The Watermelon Woman (1996) – Cheryl Dunye
Cheryl is young, Black, and lesbian, working in Philadelphia with her best friend Tamara and consumed by a film project: to make a video about her search for a Black actress from Philly who appeared in films in the 30s and was known as the Watermelon Woman. Following various leads, Cheryl discovers the Watermelon Woman's stage name and real name and surmises that the actress had a long affair with Martha Page, a White woman and one of Hollywood's few female directors. As she's discovering these things, Cheryl becomes involved with Diana, who's also White. The affair strains Cheryl's friendship with Tamara.
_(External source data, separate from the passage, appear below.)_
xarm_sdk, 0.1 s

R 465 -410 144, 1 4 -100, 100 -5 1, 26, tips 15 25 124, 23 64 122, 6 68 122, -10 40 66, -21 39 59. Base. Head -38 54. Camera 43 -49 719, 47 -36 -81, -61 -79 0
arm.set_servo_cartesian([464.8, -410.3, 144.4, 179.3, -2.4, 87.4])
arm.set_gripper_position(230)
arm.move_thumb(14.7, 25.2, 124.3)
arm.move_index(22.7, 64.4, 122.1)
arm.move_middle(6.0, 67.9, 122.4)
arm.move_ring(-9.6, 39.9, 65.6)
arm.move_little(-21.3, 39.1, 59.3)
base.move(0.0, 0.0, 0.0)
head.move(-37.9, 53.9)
More discoveries bring Cheryl (and us, her audience) to new realizations.
- Penn State Resources
Center for Sexual and Gender Diversity - Located on the lower level of the HUB Robeson Center, the Center for Sexual and Gender Diversity is committed to serving students and their holistic student development. The Center also has discussion groups for students with multiple marginalized identities.
Multicultural Resource Center - The Multicultural Resource Center (MRC) provides individual counseling and educational services for undergraduate multicultural students at University Park and assists students in meeting the challenges associated with education and attaining a degree at a major research institution. MRC counselors work with students on a variety of issues, and the staff is dedicated to helping students succeed and graduate from Penn State.
Paul Robeson Cultural Center - The Paul Robeson Cultural Center provides programs and services that encourage the appreciation of the diverse perspectives, experiences, and cultures of many under-represented communities that comprise the student, faculty, staff, and community population of University Park and State College, Pennsylvania.
In each academic department, there are professionals dedicated to diversity and inclusion. Please see the Treasure student resource book for a comprehensive list of professionals and their departments.
A list of Multicultural Leaders is also available on our Explore Resources site.
There are student organizations that are open and affirming to students with intersecting identities and multiple marginalized identities.
Commonwealth Campus LGBTQ Organizations (by campus)
Sovereign Magazine - This magazine is Penn State’s first and only magazine produced by and for students of color. This free magazine is a resource for students to know of the goings-on of communities of color at this institution.